Developing a risk management plan is simply a matter of following the five steps described below. The risk management plan thus becomes a straightforward byproduct of the processes like:

1) Risk Identification
2) Risk Categorization
3) Risk Prioritization

Step-1: Creation of a risk categorization table
Using different categories, a risk categorization table is constructed. This table is the starting point for identification of specific risks on each project.

The project team can use this table to review categories of risk for their project. It also provides the team with a set of factors to consider, and provides slots for them to decide which factors are relevant and what evidence they have.

As the organization learns more about its performance it may decide on ways to compare ratings on a given project with its prior history. It may determine total-rating count, or number of risks, or some combination of number and level of impact that predicts project failure or success.

Step-2: Ranking of the risks to the project for every category

a) Risk factors and areas: Under each category, this column lists category risk factors.

b) Low risk evidence (L): This column has characteristics of the risk factor when it can be considered as a low risk to the project.

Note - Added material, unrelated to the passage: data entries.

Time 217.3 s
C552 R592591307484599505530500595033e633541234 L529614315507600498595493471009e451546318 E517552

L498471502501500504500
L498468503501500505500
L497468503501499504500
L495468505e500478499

c) Medium risk evidence (M): This column has characteristics of the risk factor when it provides a medium risk.

d) High-risk evidence (H): This column has characteristics of the risk factor when it should be considered as a high risk.

e) Rating: Select the level of risk (For example : H, M, L or 3, 2,1) applicable to the concerned project.

f) Comments: Provide information about project specifics that supports the rating choice.

It may be kept in mind that in some cases, evidence in one category for high risk may be evidence for low risk in another. For example, support for organization goals or use of new technologies may be taken either way, depending on the situation.

Following Tables indicates the risk factors and categories with their respective evidence of low, medium and high risk. These tables are nothing but templates that can be used as a starting point for any software development project. Categories, factors, and evidence can easily be modified within this framework for any project.

Step-3: Sorting of the risk table in the order of risk
Sorting of the risk table is done in order of risk with high-risk items being the first.

# When "High" rating risks are more than ten; calculate the risk exposure. These become our key risks.

# Identify different means to control every key risk, establish ownership of the desired action, and decide the date of completion.

# Integrate the key risks into the project plan and find out the impact of decided schedule and cost.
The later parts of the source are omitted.